Credit: Margot Schulman

We know D.C. Get our free newsletter to stay in the know.

The human brain can only preserve events for so long before forgetfulness takes hold or people die, taking their memories with them. With the invention of writing, history was born, and events could be remembered so long as the clay tablets, papyrus, vellum, paper, or microfiche could be found. In this era, old news articles, blog posts, and social media feeds can persist in perpetuity without any scholarly apparatus sorting the accurate from the spurious, the important from the irrelevant.

Sharyn Rothstein’s Right to Be Forgotten, now making its world premiere at Arena Stage, opens with Sarita Imari (Shubhangi Kuchibhotla) on a coffee date. She likes the guy (John Austin). Then, he reveals that his name is not “Arthur Rimbaud” but Derril Lark, and that if she were to Google his name, she would find a blog that recounts how a decade prior, as an awkward 17-year-old, he misinterpreted his classmate Eve Selinsky’s (Guadalupe Campos) willingness to stand up against his bullies as a romantic connection. He thought he was “besotted;” she thought he was a stalker. Despite stopping the moment adults told him to, his name persists as a meme attached to things he’s never done and places he’s never been.

In the European Union, courts and parliaments have adopted a “right to be forgotten,” a way for the rehabilitated and exonerated to recover their reputations by having stories delisted from search engines. In the United States, though some news agencies consider petitions to scrub their online archives of personal identifiers, the First Amendment is interpreted as denying the right to be forgotten.

Attorney Marta Lee (Melody Butiu) sees the potential to advance the cause for this right and takes Derril’s case, involving her in drama with Silicon Valley lobbyist Annie Zahirovic (Rachel Felstein) and State Attorney General Alvaro Santos (Edward O’Blenis). There’s nothing like a lobbyist, an AG, and public advocate to flatter District audiences.

Like many new plays that are developed at the nation’s better-funded, world-premiere fetishizing theaters, Right to be Forgotten shows evidence that it was scheduled before there was a script. Despite a handful of zingers, Rothstein’s script is didactic and possesses the generic dialogue and characterization of a televised legal drama. Rothstein has written or co-written 10 episodes of USA Network’s Suits and one can’t help but wonder if this play did not originate as a pitch to the showrunners.

The characters’ backstories, for example, are weirdly inconsequential: Only Eve’s work as a middle school art teacher seems to inform her actions in this drama. Annie’s family fled from Sarajevo to America when she was 10, but is her family Bosniak, Croat, Serb, Jewish, or mixed? We only know that one of her similarly resettled neighbors in Utica, New York, was extradited for war crimes after he was discovered to have concealed his membership in a Serbian militia. Given the actual case history of the right to be forgotten in Europe, it seems hyperbolically insincere that this forms the basis for her opposition. Likewise, Derril’s Ph.D. candidacy in literature seems mostly an indulgence to Arena dramaturg Jocelyn Clarke’s enthusiasm for Russian poets who were persecuted under the Soviets. (Derril quotes Osip Mandelstam, while in last year’s Kleptocracy Vladimir Putin was an aficionado of Daniil Kharms.) Neither the terrors of Joseph Stalin nor Radovan Karadžić (both poets) are tied to the plot in a meaningful way.

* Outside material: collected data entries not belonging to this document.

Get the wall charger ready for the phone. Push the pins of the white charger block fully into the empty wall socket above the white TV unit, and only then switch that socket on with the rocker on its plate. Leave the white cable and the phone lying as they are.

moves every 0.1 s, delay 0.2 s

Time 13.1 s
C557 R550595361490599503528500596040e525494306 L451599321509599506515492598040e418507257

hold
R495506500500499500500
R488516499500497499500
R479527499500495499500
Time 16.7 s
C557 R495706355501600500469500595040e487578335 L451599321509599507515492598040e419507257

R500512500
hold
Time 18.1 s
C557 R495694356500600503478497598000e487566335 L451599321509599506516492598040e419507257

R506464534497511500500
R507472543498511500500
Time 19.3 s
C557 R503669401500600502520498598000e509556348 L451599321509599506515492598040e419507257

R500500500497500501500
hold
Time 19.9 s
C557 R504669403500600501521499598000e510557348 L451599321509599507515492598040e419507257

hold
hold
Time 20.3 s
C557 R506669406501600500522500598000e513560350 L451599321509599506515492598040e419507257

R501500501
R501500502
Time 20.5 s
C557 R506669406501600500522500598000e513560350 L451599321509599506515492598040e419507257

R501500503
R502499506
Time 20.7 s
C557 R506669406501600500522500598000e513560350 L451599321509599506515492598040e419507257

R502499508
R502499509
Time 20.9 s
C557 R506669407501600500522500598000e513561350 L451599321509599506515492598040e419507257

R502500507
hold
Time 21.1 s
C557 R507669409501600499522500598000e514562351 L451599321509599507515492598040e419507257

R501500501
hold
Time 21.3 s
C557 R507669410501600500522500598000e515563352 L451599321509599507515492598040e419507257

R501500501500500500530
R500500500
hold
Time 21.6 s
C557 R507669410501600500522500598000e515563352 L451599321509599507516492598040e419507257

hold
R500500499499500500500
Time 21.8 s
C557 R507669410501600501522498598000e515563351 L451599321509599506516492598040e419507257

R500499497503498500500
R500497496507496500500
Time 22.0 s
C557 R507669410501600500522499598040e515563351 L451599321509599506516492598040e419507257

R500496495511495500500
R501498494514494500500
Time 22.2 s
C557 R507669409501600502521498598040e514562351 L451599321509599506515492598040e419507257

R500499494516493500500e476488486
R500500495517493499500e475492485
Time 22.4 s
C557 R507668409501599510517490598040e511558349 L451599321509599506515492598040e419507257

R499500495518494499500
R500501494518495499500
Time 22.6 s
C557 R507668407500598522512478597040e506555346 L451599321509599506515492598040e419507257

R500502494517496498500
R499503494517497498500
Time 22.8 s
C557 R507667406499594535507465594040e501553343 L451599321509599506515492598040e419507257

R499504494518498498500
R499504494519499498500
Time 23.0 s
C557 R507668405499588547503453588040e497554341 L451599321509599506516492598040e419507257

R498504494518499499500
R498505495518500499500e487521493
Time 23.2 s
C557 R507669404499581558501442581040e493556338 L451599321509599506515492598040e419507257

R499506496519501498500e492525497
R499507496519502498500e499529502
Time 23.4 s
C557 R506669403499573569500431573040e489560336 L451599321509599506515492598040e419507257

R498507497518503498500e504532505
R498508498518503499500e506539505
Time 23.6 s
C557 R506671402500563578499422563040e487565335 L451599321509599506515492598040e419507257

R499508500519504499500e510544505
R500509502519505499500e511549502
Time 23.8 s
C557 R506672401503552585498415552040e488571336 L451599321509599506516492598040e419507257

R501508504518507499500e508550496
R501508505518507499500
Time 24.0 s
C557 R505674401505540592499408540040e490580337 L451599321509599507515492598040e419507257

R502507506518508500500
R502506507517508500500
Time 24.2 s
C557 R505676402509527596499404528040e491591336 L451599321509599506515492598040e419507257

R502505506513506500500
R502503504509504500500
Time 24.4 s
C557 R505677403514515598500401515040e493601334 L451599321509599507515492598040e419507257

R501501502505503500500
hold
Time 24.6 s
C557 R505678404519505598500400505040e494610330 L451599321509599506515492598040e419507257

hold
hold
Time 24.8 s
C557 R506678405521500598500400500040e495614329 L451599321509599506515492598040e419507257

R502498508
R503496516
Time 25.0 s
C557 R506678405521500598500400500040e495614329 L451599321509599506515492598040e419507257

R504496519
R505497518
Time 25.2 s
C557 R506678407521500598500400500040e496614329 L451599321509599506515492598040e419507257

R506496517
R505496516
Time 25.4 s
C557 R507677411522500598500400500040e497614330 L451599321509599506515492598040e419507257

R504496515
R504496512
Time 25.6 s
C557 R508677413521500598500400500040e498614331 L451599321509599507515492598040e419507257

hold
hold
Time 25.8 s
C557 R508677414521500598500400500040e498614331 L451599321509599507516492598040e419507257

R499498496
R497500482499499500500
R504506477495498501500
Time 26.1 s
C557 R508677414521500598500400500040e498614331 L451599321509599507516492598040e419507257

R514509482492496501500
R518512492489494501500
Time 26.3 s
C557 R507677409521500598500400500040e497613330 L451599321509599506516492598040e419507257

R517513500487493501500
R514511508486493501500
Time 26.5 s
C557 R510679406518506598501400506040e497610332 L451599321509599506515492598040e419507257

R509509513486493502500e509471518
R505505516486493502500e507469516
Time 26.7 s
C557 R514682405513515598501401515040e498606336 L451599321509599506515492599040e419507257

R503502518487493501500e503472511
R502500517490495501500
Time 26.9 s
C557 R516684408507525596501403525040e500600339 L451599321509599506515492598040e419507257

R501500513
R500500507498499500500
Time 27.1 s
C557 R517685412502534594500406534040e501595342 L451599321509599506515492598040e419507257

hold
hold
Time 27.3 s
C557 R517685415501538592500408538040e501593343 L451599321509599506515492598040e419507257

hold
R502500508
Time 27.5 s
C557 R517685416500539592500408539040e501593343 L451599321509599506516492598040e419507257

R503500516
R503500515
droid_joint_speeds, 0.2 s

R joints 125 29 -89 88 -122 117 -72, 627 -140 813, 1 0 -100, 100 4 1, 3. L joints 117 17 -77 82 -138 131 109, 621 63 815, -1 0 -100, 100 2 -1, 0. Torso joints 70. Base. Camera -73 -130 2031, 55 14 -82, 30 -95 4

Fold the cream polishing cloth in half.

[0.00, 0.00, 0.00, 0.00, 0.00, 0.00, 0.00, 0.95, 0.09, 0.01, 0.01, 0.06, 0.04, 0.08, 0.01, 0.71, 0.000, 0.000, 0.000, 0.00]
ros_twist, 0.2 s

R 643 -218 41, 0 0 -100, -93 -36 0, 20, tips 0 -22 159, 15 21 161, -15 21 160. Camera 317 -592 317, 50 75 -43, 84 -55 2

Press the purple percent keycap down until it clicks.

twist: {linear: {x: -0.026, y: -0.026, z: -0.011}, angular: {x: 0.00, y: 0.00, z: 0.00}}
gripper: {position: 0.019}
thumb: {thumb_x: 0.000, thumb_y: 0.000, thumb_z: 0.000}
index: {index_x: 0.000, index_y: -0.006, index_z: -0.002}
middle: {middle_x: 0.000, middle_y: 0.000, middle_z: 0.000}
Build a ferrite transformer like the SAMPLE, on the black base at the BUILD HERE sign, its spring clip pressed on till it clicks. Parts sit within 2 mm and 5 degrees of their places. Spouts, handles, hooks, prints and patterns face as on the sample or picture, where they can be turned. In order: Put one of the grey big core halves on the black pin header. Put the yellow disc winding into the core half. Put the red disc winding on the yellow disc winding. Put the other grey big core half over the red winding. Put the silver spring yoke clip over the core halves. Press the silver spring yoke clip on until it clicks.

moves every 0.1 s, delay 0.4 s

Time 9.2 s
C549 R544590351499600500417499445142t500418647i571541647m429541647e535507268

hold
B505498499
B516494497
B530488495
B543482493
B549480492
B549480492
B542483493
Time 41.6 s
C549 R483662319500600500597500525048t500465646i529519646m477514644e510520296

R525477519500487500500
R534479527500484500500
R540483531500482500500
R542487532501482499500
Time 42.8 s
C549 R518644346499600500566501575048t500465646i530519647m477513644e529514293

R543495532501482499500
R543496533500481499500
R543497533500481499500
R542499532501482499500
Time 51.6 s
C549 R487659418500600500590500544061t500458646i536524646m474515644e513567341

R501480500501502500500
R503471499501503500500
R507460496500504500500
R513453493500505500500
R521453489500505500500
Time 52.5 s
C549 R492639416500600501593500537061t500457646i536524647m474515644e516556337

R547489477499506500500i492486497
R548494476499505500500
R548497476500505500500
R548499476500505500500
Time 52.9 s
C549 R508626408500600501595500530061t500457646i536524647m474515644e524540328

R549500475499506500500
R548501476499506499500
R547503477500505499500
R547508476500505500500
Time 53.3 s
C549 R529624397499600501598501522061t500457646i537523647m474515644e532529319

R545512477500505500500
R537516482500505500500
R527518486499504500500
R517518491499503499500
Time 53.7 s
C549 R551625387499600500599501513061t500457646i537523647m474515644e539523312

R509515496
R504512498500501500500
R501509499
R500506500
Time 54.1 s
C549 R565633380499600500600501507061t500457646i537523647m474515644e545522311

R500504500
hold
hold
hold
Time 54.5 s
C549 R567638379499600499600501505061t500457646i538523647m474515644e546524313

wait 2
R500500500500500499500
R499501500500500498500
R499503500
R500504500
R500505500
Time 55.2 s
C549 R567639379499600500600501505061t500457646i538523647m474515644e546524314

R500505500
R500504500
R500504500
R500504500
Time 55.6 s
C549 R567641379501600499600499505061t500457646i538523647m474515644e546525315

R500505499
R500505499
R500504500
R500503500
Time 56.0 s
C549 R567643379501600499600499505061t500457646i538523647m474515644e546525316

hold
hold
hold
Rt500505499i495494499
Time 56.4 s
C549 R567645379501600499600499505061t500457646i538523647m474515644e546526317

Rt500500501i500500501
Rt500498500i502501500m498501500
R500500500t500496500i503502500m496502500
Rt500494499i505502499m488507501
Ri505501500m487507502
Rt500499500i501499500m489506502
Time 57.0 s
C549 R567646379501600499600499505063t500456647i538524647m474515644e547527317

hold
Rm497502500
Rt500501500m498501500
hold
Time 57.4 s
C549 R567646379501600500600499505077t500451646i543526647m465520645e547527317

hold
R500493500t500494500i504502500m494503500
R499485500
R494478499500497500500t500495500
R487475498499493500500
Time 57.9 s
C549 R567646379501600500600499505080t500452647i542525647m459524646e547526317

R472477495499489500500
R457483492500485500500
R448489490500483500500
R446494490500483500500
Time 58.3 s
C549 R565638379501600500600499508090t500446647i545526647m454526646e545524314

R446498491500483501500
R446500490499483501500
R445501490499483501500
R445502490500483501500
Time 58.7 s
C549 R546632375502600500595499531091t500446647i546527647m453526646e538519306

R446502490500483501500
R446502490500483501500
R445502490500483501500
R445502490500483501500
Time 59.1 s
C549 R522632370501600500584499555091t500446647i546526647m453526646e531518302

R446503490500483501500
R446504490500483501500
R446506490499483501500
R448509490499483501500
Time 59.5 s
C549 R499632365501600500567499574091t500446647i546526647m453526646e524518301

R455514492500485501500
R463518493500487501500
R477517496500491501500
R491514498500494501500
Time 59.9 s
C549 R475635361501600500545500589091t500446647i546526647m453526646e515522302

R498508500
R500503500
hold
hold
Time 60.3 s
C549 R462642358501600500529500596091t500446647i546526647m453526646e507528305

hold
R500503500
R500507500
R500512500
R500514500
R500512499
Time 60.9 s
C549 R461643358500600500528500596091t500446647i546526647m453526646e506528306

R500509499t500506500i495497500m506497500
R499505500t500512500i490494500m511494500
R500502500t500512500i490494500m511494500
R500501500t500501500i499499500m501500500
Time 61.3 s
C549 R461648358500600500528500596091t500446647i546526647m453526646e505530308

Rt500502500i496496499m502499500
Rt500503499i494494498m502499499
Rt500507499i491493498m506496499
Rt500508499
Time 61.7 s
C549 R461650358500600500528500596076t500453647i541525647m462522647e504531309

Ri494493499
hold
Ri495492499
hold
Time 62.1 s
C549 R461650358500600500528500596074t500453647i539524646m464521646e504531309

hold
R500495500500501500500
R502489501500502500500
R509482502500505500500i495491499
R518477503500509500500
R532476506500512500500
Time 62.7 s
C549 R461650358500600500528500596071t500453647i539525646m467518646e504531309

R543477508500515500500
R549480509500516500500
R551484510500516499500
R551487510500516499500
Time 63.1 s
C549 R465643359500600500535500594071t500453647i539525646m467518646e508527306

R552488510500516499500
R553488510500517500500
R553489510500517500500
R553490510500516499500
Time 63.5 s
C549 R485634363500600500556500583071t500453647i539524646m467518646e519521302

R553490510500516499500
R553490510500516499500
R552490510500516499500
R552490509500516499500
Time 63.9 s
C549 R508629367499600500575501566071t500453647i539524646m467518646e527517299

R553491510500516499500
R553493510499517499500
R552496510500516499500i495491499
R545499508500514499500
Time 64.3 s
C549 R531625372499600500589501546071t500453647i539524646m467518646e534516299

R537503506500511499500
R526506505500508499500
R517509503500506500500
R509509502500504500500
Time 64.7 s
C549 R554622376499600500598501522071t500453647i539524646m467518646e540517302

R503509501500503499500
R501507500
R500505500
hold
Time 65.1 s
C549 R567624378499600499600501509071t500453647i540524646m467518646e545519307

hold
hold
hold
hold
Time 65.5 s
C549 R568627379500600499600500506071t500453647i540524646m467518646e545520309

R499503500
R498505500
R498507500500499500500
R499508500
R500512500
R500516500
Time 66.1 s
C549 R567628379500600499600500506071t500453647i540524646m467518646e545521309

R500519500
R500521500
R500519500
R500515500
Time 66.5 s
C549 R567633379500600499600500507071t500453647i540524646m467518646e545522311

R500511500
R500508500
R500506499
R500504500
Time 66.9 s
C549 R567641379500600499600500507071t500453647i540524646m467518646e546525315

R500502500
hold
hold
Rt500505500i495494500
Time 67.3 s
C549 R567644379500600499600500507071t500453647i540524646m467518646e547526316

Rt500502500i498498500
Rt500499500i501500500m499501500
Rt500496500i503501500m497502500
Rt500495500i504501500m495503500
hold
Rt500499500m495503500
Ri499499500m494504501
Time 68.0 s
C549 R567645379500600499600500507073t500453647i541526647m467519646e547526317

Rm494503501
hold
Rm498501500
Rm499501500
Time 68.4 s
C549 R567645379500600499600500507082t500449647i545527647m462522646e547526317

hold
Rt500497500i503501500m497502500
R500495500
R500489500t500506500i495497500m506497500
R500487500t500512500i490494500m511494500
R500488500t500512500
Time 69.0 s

Though the dialogue repeatedly refers to her as “weird,” Sarita never develops beyond a stock love interest. Her only eccentricity is the habit of vocalizing her otherwise banal internal monologues about confused feelings. Ivania Stack’s costumes provide some of the characterization that the script fails to do, clothing Sarita in a colorful, multi-patterned wardrobe. Marta, meanwhile, dons a collection of jackets that are as idiosyncratic as court appearances allow.

Paige Hathaway’s set design, a minimalist architecture of white squares, rectangles, and cubes that contrast to the basket-weave back wall of Arena’s Kogod Cradle, provides a glorious set of surfaces, both flat and curved, for Shawn Duan’s projections. A balcony ledge becomes a search bar or a tweet. Eve’s art room becomes a colorful display of student work. Trees are fragmented into high-and-low-resolution images, while the audience is immersed in an undulating flow of ones-and-zeros, code, and hashtags to the accompaniment of Andre Pluess’ old-school electronic score of bleeps, bloops, and arpeggio loops.

Those design elements are nice, but they can’t salvage Rothstein’s work. Under the First Amendment, American audiences do not have the right to better plays.